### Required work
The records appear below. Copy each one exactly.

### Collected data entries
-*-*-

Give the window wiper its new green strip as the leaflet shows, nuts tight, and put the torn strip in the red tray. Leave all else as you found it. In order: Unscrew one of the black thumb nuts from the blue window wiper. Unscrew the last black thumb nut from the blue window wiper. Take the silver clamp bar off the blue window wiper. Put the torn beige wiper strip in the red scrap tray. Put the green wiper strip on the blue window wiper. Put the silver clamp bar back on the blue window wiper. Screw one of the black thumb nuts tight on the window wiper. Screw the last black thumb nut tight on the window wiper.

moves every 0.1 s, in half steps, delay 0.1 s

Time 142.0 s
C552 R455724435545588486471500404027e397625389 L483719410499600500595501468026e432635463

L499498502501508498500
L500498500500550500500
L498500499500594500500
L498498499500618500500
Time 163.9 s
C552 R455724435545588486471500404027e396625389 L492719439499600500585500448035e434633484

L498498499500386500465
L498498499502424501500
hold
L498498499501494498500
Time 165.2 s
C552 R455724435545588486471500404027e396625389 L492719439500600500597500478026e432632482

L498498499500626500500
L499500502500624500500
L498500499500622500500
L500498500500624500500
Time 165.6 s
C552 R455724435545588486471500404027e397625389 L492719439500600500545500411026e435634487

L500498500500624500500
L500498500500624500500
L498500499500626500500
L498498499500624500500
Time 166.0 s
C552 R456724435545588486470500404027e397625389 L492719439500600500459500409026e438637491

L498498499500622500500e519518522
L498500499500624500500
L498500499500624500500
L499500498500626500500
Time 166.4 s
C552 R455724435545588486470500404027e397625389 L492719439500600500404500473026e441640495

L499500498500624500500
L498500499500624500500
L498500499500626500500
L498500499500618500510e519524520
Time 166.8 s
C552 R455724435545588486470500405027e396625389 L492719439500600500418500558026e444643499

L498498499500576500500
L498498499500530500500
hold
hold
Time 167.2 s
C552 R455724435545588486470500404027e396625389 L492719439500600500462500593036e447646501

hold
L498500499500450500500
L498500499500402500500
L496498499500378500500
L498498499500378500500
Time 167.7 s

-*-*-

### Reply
Give the window wiper its new green strip as the leaflet shows, nuts tight, and put the torn strip in the red tray. Leave all else as you found it. In order: Unscrew one of the black thumb nuts from the blue window wiper. Unscrew the last black thumb nut from the blue window wiper. Take the silver clamp bar off the blue window wiper. Put the torn beige wiper strip in the red scrap tray. Put the green wiper strip on the blue window wiper. Put the silver clamp bar back on the blue window wiper. Screw one of the black thumb nuts tight on the window wiper. Screw the last black thumb nut tight on the window wiper.

moves every 0.1 s, in half steps, delay 0.1 s

Time 142.0 s
C552 R455724435545588486471500404027e397625389 L483719410499600500595501468026e432635463

L499498502501508498500
L500498500500550500500
L498500499500594500500
L498498499500618500500
Time 163.9 s
C552 R455724435545588486471500404027e396625389 L492719439499600500585500448035e434633484

L498498499500386500465
L498498499502424501500
hold
L498498499501494498500
Time 165.2 s
C552 R455724435545588486471500404027e396625389 L492719439500600500597500478026e432632482

L498498499500626500500
L499500502500624500500
L498500499500622500500
L500498500500624500500
Time 165.6 s
C552 R455724435545588486471500404027e397625389 L492719439500600500545500411026e435634487

L500498500500624500500
L500498500500624500500
L498500499500626500500
L498498499500624500500
Time 166.0 s
C552 R456724435545588486470500404027e397625389 L492719439500600500459500409026e438637491

L498498499500622500500e519518522
L498500499500624500500
L498500499500624500500
L499500498500626500500
Time 166.4 s
C552 R455724435545588486470500404027e397625389 L492719439500600500404500473026e441640495

L499500498500624500500
L498500499500624500500
L498500499500626500500
L498500499500618500510e519524520
Time 166.8 s
C552 R455724435545588486470500405027e396625389 L492719439500600500418500558026e444643499

L498498499500576500500
L498498499500530500500
hold
hold
Time 167.2 s
C552 R455724435545588486470500404027e396625389 L492719439500600500462500593036e447646501

hold
L498500499500450500500
L498500499500402500500
L496498499500378500500
L498498499500378500500
Time 167.7 s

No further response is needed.